We met up with my in-laws so Laurel could spend a few days of February vacation with them. My in-laws adore Laurel. She spent her first overnight with them after Christmas (she sobbed when we left but ultimately recovered quickly and had a great time). After that, my in-laws asked for more time with her over February vacation. This not only was awesome in general (for the first time we’re navigating the world of public school vacations following the luxury of year-round day care), but it allowed me to book for Mom 2.0, which otherwise wasn’t going to happen without help, since the last couple of weeks have been a bit crazy, with travel to Blissdom and the Bahamas.

And the love goes both ways. When we connected with Jon’s parents, Laurel leapt into their arms. And when it was time to say goodbye, I was the one clutching her, covering her face with kisses. Ironically, Laurel did what the teachers always advised us to do on departure; she made the goodbye short and sweet and moved on.

She looked so, so happy.

As Jon and I watched Laurel walk away with my in-laws — giggling and without so much as a glance over her shoulder — my eyes filled with tears. My girl was growing up. The easy detachment and independence that I had long yearned for was finally here. I stood there waiting for her to turn around.

She didn’t.

And oh how I ached to have her run back into my arms for one more hug.

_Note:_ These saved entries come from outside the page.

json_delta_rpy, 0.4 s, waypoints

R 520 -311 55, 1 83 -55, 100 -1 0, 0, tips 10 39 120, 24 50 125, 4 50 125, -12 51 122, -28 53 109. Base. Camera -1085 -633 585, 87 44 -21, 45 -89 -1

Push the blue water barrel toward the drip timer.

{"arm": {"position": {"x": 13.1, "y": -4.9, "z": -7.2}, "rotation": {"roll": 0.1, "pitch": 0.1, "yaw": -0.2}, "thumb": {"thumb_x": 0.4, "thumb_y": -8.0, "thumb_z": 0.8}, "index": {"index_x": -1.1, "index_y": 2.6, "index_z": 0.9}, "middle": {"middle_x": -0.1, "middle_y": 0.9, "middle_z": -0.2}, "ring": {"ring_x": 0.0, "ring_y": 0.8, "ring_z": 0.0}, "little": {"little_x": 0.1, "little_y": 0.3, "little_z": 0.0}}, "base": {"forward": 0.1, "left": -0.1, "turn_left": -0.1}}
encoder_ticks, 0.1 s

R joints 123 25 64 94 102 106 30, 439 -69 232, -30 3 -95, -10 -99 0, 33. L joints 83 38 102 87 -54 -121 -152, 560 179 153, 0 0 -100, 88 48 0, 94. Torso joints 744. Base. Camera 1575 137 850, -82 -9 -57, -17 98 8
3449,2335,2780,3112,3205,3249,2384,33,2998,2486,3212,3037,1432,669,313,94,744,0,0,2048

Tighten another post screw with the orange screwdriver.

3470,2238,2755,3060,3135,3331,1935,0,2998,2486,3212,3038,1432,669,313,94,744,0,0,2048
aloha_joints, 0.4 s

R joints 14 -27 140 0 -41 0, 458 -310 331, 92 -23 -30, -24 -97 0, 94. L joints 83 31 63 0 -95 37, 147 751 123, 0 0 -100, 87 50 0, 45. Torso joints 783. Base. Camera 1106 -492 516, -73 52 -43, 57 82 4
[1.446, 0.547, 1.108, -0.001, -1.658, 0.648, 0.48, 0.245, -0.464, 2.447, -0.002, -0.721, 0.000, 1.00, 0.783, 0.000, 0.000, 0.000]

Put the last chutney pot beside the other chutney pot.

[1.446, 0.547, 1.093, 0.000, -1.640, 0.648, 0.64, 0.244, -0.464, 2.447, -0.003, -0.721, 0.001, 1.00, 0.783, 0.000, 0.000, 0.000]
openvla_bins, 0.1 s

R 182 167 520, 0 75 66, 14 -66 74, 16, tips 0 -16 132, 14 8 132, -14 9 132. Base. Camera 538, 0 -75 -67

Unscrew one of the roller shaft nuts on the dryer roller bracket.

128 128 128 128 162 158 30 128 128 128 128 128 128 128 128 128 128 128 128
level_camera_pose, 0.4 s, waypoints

OK, so perhaps it’s just freaky coincidental timing (and a testament to Jon’s strongly worded letter), but a couple of hours after posting about our Blue Cross shenanigans, the phone rang, and Blue Cross showed up on the caller ID.

Admittedly, I panicked for a second before picking up the phone. It felt a tad big brother.

The Blue Cross representative and I discussed the claim. I told her that we thought it was absurd that we were paying $1000+ a month in out-of-pocket premiums, never go to the doctor other than well visits, don’t get prescriptions filled, etc., yet we were being denied flu shot coverage because the person who gave the shot was registered in another state. Even though we got the shot in the appropriate state.

She changed course and said that since we’re under a managed care plan, we would have been covered if we got flu shots from our PCPs. I told her that when I called our PCPs they told us they didn’t have any flu shots available for us and told us to go to a public flu clinic. (This absurdity is a whole other matter entirely.) We went back and forth for a few minutes. She said that next year we needed to go to our PCP to get covered, or to a limited care clinic such as CVS, which contracts with Blue Cross.

And then she told me she would make an exception and reimburse us for our flu shots.

Excuse me while I go pick my jaw up off the floor.